Вернувшись домой, Кэролайн сразу же позвонила Мэрион.

– Я собираюсь съездить в летний домик. Поедешь со мной?

Кэролайн и Джек обнаружили этот домик у моря почти двадцать лет назад. Они поехали к океану с палаткой – отпраздновать окончание его аспирантуры. С деньгами было туговато: Джек только-только начинал свою первую серьезную работу, надо было отдавать долги за обучение – и еду покупать на те же самые деньги. Но работа уже была, настоящая взрослая работа, со всеми ее возможностями – казалось, будто дверь взрослой жизни вдруг привела прямо в кондитерскую лавку. Они ехали вдоль побережья в поисках места для ночлега, и Джек вслух мечтал о большом доме, который они когда-нибудь купят, о хорошем и безопасном районе, куда они когда-нибудь переедут.

Кучку побитых непогодой домишек заметила Кэролайн. Они теснились у пляжа, как горка брошенных устричных раковин. Похожие коттеджи она видела на Восточном побережье, где выросла – там проводили религиозные или философские сборища. Каждый маленький домик – почти близнец соседнего, и оттого, что они такие маленькие, все материальное становится неважным, остается только духовное.

Когда они проезжали мимо первого коттеджа, Кэролайн заметила табличку и уговорила Джека остановиться. Он, конечно, беспокоился, что они опоздают в кемпинг и все хорошие места разберут, но в ее голосе звучал такой неподдельный восторг, что он улыбнулся и свернул на боковую дорожку.

Кэролайн выбралась из машины и подбежала к табличке.

– Джек, они продаются – все они!

Они неспешно шли вдоль ряда заброшенных коттеджей – две Машеньки, пробующие разные кроватки в домике трех медведей – словно денег у них навалом и дело только в том, чтобы выбрать получше. Первый домик стоял слишком близко от дороги, второй – не под тем углом, вид не очень. Оба согласно кивали, в восторге от солидности собственных суждений. Они все шли и шли, держась за руки, пока не дошли до последнего домика – чуть-чуть в стороне, с видом на песчаные дюны и океан.

– Вот этот, – заявила Кэролайн, и Джек расхохотался.

Они обошли коттедж и обнаружили чуть приоткрытое окно. Колебались они недолго. Окно со скрежетом поднялось. Джек подсадил Кэролайн, она влезла внутрь, чувствуя себя снова девятилетней девочкой, потом прошла к входной двери, чтобы впустить Джека. Домик приветствовал ее не запахом пыли и плесени, а ароматом свежего белья и солнца, исходящим, казалось, прямо от стен.

Она оглядывала крошечные комнатки, представляла себе вид из окон – на песок, на воду, на небо. Свет пробивался сквозь потрепанное кружево занавесок, играл на выступах стен, обшитых потерявшими изначальную белизну корабельными досками.

– Я о тебе позабочусь, – сказала она вслух.

С сияющим лицом она открыла дверь и втащила Джека внутрь. Они любили друг друга на потертом ковре, оставленном на полу в гостиной. Полгода спустя, в свой день рождения, она открыла конверт и нашла в нем договор на покупку коттеджа.
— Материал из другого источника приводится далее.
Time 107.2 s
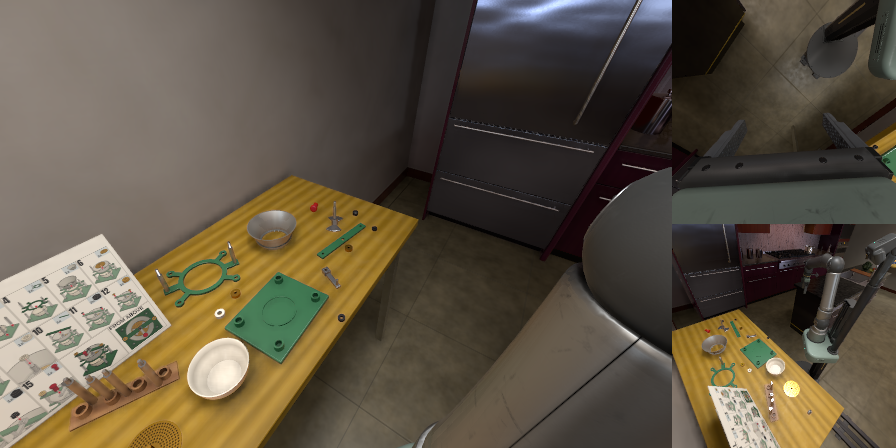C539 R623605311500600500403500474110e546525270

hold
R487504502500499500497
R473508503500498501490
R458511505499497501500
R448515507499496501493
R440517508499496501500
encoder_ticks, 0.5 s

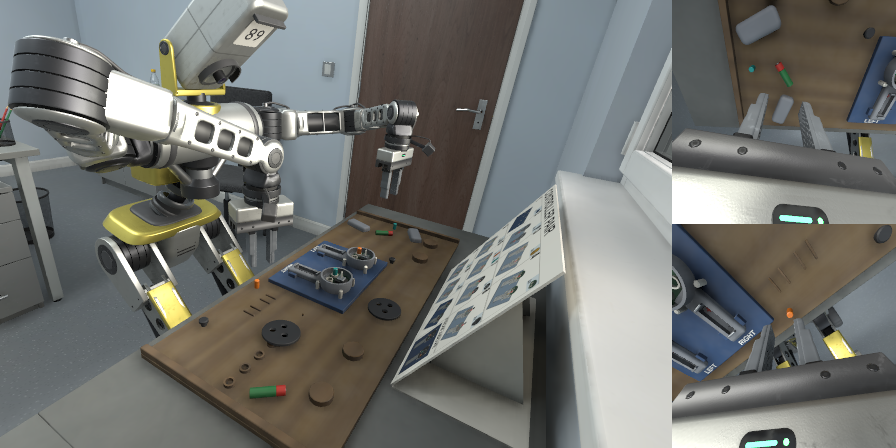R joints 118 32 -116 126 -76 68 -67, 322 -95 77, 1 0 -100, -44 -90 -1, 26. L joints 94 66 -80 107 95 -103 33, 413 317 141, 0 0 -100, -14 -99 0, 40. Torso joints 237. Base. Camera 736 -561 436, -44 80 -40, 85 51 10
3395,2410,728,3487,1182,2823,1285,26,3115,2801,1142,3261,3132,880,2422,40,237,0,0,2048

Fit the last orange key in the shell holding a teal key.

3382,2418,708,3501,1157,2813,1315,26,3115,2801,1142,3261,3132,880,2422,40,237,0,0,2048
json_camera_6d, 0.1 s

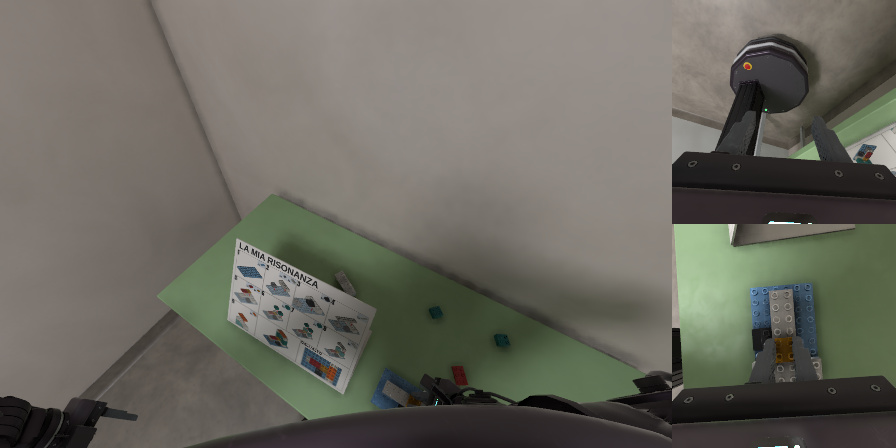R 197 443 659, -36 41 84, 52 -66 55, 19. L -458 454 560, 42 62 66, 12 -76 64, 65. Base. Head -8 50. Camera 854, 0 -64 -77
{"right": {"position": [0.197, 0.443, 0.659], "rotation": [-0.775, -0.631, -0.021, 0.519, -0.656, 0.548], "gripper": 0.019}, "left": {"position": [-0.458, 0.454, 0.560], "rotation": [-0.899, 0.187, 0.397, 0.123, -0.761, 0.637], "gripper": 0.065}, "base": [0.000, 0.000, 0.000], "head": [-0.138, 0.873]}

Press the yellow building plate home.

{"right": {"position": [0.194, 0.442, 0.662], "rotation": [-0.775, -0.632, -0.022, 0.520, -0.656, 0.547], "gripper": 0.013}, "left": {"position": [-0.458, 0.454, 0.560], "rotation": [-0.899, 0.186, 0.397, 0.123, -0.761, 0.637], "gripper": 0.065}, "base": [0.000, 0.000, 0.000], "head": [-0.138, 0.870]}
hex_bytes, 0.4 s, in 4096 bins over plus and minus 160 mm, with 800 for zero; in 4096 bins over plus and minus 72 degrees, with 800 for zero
Они мыли и красили, заменили разбитое стекло в спальне, притащили кучу мебели с дешевых распродаж. Скоро раскупили и другие коттеджи, и теперь у них были соседи, у которых можно было одолжить сахар или спички, когда лень ехать за пять миль в единственный магазинчик в округе. Сын рос, проводя выходные в коттедже – даже зимой, в дождь и ветер, а летом – столько, сколько позволяло расписание Джека. В пять лет Брэд мог с завидной точностью воспроизвести крик чайки, в десять ловил летающий диск, брошенный через весь пляж. Они праздновали здесь дни рождения и годовщины, каждое лето приглашали уйму друзей на большой праздник – пляж был уставлен палатками, вечером разводили огромный костер и сидели допоздна – в конце августа темнеет только к десяти. Разговоры и рассказы долго не замолкали, хотя всем детям уже давно было пора спать.

Ничто не могло заменить летний домик, пока Брэд был маленьким, но они почти перестали ездить сюда, когда он подрос. «Я занят», – отговаривался сын, а Джек повторял, что они должны уважать его стремление к независимости. Кэролайн не спорила, ей по уши хватало забот о Кейт и работы. А в прошлом году, в ноябре, Кэролайн отправилась в коттедж вместе с Кейт и обнаружила на столике у кровати – на ее стороне – книжку, которой раньше в глаза не видела. Тогда-то она и поняла, о чьей независимости так пекся Джек.


Мэрион и Кэролайн свернули с шоссе. Все коттеджи пустовали: был конец октября. Кэролайн отпросилась с работы, чтобы приехать сюда в середине недели: меньше шансов натолкнуться на соседей. Здешние соседи знают друг друга еще лучше, чем дома, в Сиэтле, – отчасти по необходимости, но на самом деле потому что подружились они в самых благоприятных обстоятельствах – на отдыхе, когда каждый может показать себя с самой лучшей стороны. Океанские просторы и песчаные пляжи – это здорово, но и то, каким ты сам себя видишь в глазах соседей, тоже немаловажно. Вот я каков, полюбуйтесь – расправил плечи и босиком по песочку.

Кэролайн выбрала их домик, именно потому что он был на отшибе, но со временем и все остальные коттеджи пораскупили – в каждом люди, мебель, звонкий смех. Теперь от машины к дому – в руках огромные сумки и пакеты с продуктами – не пройдешь, пока со всеми не перездороваешься. Соседи зовут на ужин, дети кричат Брэду – бросай это все, пошли скорей играть.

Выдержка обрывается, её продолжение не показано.